A court in China has jailed prominent Tibetan environmentalist Karma Samdrup for 15 years on charges of robbing tombs and dealing in looted relics.
Samdrup's lawyer said police had used false evidence. His wife said he had been beaten in custody.
There has been no comment from the authorities on the sentence.
International human rights groups say China has increased pressure on leading Tibetan figures since riots killed 22 people in the region in 2008.
Samdrup, 42, was sentenced by a court in China's western region of Xinjiang.
The BBC Damian Grammaticas, in Beijing, says he is the most high-profile Tibetan figure to be jailed in recent years.
'Philanthropist of the year'
A well-known businessman, Samdrup made a fortune trading in Tibetan antiques. He used some of his money to fund conservation projects on the Tibetan plateau.
In 2006 China's state TV named him "philanthropist of the year".
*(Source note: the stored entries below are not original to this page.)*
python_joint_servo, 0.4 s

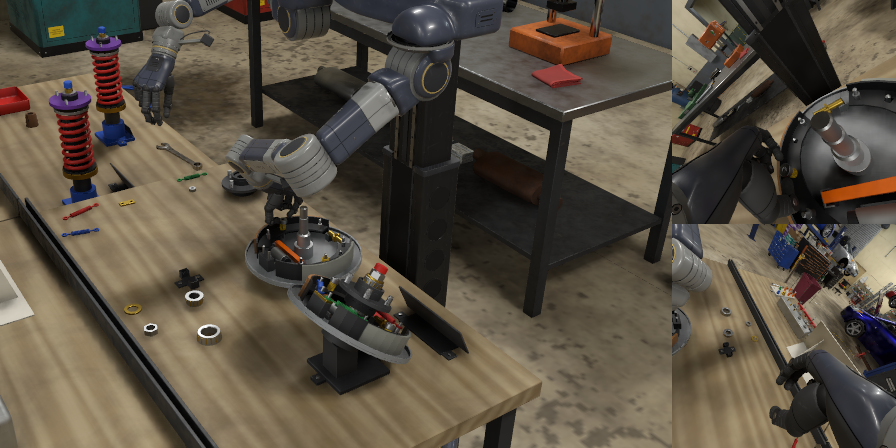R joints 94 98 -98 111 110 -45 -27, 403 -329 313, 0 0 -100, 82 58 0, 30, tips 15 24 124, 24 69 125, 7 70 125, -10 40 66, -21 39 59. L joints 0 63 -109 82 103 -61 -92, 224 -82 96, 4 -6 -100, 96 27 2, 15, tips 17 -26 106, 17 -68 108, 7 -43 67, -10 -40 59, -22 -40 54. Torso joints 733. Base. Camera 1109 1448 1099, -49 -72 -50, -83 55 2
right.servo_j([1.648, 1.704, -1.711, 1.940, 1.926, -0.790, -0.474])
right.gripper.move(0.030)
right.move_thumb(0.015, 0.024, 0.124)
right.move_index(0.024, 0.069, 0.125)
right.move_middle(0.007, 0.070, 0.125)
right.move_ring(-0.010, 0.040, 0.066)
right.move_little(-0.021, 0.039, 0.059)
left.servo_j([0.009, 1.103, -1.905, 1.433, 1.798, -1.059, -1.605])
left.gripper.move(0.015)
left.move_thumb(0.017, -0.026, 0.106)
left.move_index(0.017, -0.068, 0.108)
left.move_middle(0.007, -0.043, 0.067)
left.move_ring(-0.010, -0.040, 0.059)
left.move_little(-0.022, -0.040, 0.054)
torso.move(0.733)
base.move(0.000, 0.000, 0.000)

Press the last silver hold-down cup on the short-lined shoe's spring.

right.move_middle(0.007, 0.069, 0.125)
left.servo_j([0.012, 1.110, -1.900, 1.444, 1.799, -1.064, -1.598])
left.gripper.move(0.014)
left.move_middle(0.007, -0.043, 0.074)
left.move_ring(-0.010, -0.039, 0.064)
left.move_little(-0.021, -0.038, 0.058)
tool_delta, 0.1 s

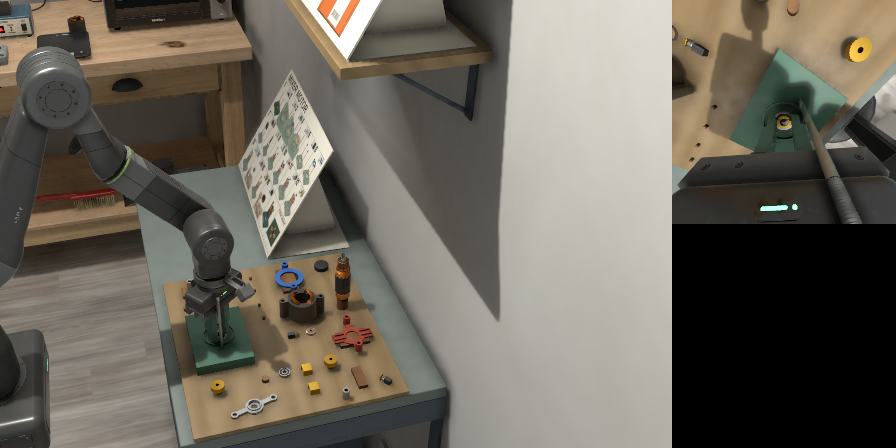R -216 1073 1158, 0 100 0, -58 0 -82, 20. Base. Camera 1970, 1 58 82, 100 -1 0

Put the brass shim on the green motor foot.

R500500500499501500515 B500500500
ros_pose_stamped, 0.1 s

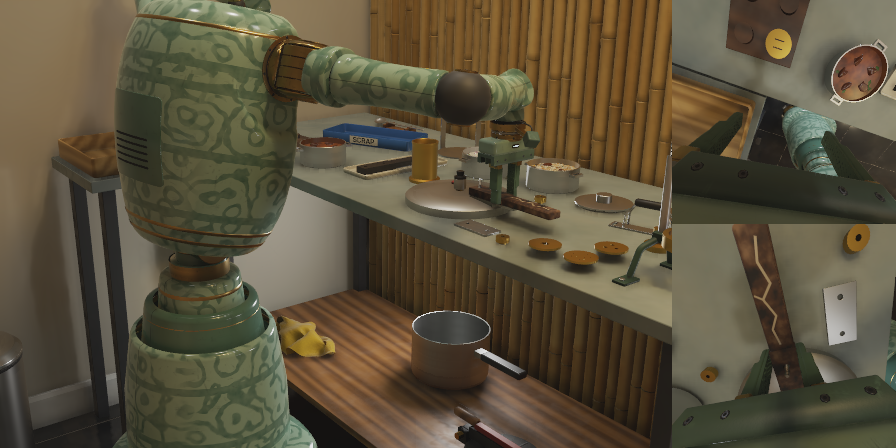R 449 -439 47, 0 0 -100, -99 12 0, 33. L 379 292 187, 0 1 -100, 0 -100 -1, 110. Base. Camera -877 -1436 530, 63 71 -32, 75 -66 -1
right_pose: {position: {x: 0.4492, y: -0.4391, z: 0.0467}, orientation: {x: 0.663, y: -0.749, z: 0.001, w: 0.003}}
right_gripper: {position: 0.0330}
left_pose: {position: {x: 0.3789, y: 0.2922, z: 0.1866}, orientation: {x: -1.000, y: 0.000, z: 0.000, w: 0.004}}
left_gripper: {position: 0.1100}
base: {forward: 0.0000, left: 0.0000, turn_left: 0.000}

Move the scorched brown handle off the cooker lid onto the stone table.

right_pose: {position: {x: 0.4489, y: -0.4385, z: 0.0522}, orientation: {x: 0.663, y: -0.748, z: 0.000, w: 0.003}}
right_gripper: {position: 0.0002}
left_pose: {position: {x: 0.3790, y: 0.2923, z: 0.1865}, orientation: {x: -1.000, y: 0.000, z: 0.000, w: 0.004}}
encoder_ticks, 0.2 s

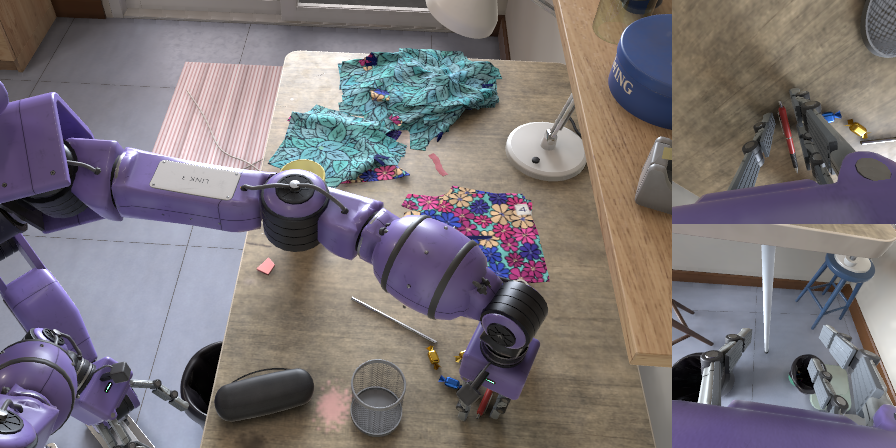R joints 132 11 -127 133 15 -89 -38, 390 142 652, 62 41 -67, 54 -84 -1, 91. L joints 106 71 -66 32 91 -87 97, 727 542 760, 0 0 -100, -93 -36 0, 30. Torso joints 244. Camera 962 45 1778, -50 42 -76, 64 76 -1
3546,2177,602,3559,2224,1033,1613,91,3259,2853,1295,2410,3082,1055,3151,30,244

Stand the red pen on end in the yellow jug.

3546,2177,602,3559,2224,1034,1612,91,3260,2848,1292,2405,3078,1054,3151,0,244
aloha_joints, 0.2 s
Samdrup's wife says police tried to force him to sign a confession by pouring cold water over him during winter and denying him food and sleep.
His lawyer, Pu Zhiqiang, said the evidence had been faked and no proper translator had been provided at the trial.
"Tibetans do not touch coffins or corpses, they advocate sky burials, water burials, but not earth burials. Also, robbing graves is taboo for them," he told the AFP news agency.
The Free-Tibet Campaign, a London-based group, said Samdrup had been convicted "on trumped-up charges".
Human rights activists say about 50 people have been detained in a crackdown on Tibetan figures since the riots that shook Tibetan areas before the 2008 Olympics in Beijing.
Some of Mr Samdrup's supporters believe he is being punished for publicly defending his two brothers.
Their environmental group has named a local official who they say was hunting endangered animals in a Tibetan nature reserve. Both brothers are in custody.
Tibet's government-in-exile in Dharamsala, India, reacted to the sentence by calling on Beijing to release all "prisoners of conscience".